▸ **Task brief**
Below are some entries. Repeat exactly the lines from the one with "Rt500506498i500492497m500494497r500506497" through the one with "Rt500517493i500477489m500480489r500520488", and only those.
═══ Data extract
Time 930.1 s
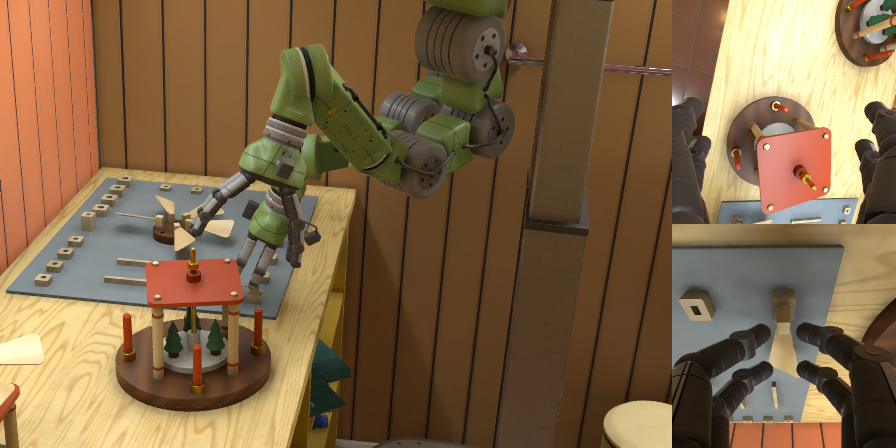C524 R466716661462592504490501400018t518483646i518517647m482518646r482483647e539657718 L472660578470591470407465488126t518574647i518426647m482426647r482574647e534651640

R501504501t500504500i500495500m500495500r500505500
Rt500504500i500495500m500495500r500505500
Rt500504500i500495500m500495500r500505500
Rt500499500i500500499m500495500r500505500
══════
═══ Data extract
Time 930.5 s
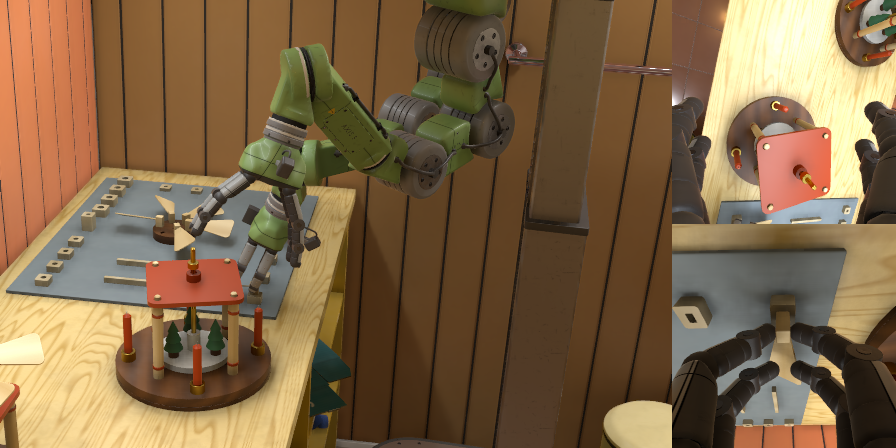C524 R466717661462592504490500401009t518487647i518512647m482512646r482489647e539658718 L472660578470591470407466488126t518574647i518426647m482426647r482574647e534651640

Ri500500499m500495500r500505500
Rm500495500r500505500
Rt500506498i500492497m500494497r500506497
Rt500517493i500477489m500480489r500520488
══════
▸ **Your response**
Rt500506498i500492497m500494497r500506497
Rt500517493i500477489m500480489r500520488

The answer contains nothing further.